We propose that the best way to free up wages is to ensure that the worker is not held captive to the same employer for years. Once the H-1B worker arrives to work for the company that sponsored him or her, the requirement that a new employer again go through the same tedious application procedure be eliminated if the worker is in the same or similar occupation. Let’s free the H-1B worker to work for another company without the need to file a new petition or to even start his or her own company in the same occupation. Also, while this H-1B worker is being sponsored for permanent residency, he or she could be allowed to continue the green card process if working in the same occupation much sooner than the law allows presently. Presently, Section 204(j) of the INA only allows “green card” portability at the final stage of the process, when the adjustment application has been filed and has been pending for over 180 days. An Indian waiting in the EB-3 queue may have to wait for over a decade before being able to file an adjustment of status application. The law should be changed to make the H-1B completely portable following initial approval. Once this happens, an H-1B worker will be on the same footing as a US worker. The employer will have less of an incentive to keep captive an H-1B worker. The market will determine the wage to be paid to an H-1B worker who would have an easier access to another employer. If the H-1B visa becomes truly portable, the protection of the market, via occupational mobility, replaces the false protection of the LCA. Moreover, we also propose three possible ways to solve the OES problem, first urged by AILA in March 2001. In each case, the effect would be to ameliorate the artificial wage inflation now resulting from the allowance of incentive compensation and once again, as before the application of OES to immigration, restore the primary of market driven forces as the ultimate arbiter of salaries:(a) Back out all non-guaranteed calculations from the OES averages; (b) allow employers to include these same items in their wage offers for labor certification purposes; or (c) return to the pre-PERM era and allow variance in wage offers to bridge the gap between what OES defines as prevailing wage and what the employer can guarantee as base salary.
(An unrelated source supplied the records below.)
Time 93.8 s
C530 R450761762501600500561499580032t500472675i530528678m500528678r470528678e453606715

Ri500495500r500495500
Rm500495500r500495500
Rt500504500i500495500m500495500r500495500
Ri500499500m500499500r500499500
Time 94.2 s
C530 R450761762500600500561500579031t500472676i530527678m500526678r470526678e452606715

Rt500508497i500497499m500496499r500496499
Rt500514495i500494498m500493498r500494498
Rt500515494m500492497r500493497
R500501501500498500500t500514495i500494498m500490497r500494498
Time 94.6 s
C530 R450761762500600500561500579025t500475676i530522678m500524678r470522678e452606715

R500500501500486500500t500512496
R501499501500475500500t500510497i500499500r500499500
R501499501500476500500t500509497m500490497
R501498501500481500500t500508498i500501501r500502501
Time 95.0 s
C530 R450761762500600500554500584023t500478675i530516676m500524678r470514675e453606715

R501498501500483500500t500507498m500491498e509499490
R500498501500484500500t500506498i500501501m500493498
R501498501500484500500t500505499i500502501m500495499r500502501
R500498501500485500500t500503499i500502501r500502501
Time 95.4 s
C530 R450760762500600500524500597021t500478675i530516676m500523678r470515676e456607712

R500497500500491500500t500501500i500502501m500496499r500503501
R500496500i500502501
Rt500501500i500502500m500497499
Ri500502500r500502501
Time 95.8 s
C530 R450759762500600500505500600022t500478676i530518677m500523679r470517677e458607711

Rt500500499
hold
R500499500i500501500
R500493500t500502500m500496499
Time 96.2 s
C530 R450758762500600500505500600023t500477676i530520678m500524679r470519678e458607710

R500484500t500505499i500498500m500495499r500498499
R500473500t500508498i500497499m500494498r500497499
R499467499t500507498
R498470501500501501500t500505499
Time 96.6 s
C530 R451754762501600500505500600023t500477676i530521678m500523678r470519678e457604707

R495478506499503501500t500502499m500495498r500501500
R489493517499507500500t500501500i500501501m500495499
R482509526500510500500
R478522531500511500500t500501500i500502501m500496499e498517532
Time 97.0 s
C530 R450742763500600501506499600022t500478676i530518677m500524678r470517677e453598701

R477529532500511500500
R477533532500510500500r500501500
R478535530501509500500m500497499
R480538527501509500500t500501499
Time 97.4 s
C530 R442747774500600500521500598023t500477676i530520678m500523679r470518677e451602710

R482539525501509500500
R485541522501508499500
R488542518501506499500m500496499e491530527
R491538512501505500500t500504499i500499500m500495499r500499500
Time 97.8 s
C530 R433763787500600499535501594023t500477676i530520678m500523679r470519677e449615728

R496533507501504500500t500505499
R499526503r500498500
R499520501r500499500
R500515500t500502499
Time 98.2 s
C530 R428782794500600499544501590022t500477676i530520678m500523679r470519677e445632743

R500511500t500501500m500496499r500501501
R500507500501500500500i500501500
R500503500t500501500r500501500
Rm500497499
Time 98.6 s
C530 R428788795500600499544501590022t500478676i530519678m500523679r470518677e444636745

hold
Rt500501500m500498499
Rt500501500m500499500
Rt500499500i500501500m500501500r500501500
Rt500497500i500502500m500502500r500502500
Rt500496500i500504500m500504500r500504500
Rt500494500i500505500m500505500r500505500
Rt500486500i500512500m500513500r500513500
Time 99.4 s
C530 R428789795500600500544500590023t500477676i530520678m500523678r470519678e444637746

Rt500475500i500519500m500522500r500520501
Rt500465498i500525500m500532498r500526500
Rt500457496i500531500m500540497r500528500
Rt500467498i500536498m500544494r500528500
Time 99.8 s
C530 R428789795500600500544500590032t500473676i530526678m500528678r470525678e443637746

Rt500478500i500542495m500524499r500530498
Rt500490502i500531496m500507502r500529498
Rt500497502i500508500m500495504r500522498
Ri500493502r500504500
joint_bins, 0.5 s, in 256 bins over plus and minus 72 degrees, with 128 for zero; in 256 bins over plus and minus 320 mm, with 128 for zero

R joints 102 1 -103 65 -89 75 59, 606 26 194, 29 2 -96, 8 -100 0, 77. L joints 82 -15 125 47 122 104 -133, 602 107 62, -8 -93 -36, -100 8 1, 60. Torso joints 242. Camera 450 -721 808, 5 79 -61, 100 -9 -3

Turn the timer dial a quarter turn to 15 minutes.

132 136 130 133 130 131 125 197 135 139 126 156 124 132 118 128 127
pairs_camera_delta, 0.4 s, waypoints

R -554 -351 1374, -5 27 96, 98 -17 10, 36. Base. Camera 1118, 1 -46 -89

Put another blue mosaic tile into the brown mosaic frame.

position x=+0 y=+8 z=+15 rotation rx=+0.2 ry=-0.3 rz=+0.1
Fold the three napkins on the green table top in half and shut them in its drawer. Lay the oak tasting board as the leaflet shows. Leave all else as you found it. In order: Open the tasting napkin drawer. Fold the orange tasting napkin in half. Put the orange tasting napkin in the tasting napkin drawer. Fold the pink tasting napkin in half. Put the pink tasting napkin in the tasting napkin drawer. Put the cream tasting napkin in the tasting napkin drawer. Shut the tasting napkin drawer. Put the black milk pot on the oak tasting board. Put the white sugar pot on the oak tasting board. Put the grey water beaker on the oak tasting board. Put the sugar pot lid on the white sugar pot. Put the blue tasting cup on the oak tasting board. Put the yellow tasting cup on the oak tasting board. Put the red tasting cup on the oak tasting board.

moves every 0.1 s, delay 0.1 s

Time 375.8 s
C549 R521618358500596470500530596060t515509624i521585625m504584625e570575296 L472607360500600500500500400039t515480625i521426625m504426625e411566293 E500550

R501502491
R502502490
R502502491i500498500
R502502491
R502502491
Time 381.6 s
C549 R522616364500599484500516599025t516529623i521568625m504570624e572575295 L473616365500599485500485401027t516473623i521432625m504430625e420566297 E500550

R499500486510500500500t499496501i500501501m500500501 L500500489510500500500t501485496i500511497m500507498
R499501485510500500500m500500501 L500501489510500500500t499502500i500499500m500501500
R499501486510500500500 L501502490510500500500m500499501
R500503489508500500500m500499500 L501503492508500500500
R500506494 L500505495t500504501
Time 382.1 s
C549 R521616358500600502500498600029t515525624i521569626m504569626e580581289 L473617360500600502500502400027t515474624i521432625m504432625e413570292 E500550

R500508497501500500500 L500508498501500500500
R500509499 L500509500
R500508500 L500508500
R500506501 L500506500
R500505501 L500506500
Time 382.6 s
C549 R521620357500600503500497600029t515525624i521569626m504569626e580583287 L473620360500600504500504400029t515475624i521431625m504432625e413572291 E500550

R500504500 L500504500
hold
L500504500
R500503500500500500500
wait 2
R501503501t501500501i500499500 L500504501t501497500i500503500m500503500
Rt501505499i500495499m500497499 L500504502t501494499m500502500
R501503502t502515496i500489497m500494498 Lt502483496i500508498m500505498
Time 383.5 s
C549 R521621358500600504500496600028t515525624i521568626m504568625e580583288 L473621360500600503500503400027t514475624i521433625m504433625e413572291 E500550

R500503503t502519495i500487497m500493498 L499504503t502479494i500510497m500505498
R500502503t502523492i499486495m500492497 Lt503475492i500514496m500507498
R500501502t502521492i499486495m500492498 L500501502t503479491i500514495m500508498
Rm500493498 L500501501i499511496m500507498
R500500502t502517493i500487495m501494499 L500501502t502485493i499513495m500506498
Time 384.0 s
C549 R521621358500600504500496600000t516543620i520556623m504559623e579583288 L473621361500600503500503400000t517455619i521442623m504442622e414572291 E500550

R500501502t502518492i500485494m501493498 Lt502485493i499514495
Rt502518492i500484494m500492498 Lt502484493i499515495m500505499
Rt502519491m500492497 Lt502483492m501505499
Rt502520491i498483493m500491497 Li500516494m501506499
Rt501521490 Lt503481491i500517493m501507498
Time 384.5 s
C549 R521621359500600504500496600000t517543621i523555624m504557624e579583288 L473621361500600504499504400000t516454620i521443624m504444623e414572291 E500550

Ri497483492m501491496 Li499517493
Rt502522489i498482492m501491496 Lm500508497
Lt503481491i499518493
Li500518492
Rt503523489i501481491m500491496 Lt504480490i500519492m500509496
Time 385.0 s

We know there is fear and loathing in the land for very good reasons. We know too that the misapplication of the OES wage methodology to immigration is not the whole problem or even most of it. Yet, it is key to what plagues our national conversation today for those who most loudly condemn substandard wages for foreign workers do not bother for a moment to acknowledge that those who decide these things are playing with the house’s money and a stacked deck. The most damning indictment against the Schumer Bill and the other manifestations of immigration protectionism is not that they will cost American job by inciting retaliation by our major trading partners, which will happen, or even that they promote a fortress American mentality at a time when our economic revival requires even greater integration into the global economy. Rather, it is that such misplaced antagonism rests upon an ignorance of history and serves more than anything else as an unspoken but undeniable admission that America’s best days are behind it. This is a lie that must not stand.